By: Laura Walton AFC®
“Managing money is the most profitable business in the United States.” Jason Zweig pulled this quote for his recent Wall Street Journal article from a 1996 speech made by Arthur Zeikel, then president of Merrill Lynch Asset Management.
Zweig’s article, “Financiers, Heal Thyselves,” applauds the recently announced pact by Jeffrey Bezos (Amazon), Warren Buffett (Berkshire Hathaway) and Jamie Dimon (JPMorgan Chase) to improve health care by offering “simplified, high-quality and transparent services at a reasonable cost.”
However, Zweig’s next sentence reads “Darn it. For a moment there, we thought you were talking about cleaning up the investment business, perhaps the only area of the economy that can rival health care in complexity, low quality, opacity and unreasonable cost.” Touché!

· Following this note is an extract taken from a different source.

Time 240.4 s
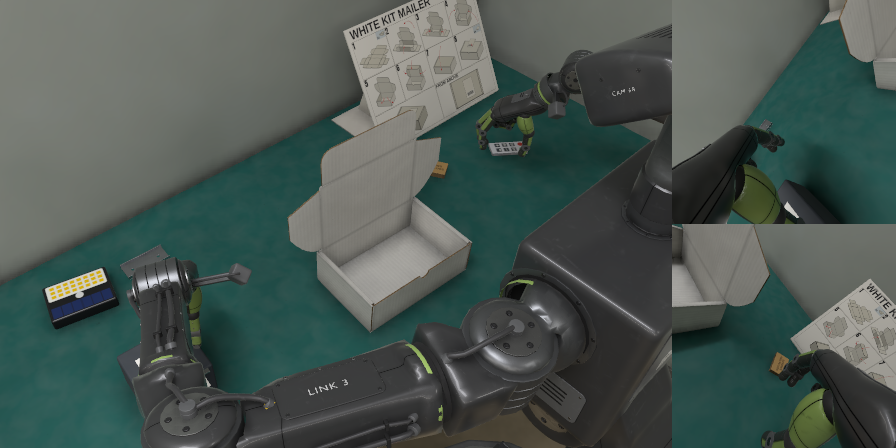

I encourage you to follow the link and read the article – it’s short and enlightening. I’ve taken the liberty of quoting key points below:
Complexity: As of the end of 2016, 8,066 mutual funds came in 25,109 share classes. And, did you know that 3.2 million indexes track financial markets world-wide?
Quality: Four out of five mutual funds fail to match the performance of the market they are purporting to invest in. Studies over decades suggest most professional managers underperform while still charging higher fees.
Transparency: It’s frustrating, time-consuming and too often impossible to determine what fees you’re paying in your employer’s plan. Annuities are sold with confusing charts of hypothetical returns and fees that are hard to find and interpret.
Cost: One professional characterized the reporting of costs as “convoluted and spotty.” Circling back to Arthur Zeikel’s quote, Zweig points out that as of December, investment management firms enjoy an average net profit of 24.1%, second only to tobacco companies in the 142 industries tracked.
We share a Warren Buffett quote in our 3rd Decade classes: “When trillions of dollars are managed by Wall Streeters charging high fees, it will usually be the managers who reap outsized profits, not the clients. Both large and small investors should stick with low-cost index funds.”
I’m pulling for the Bezos-Buffett-Dimon healthcare team and, at the same time, hope they read Jason Zweig’s article!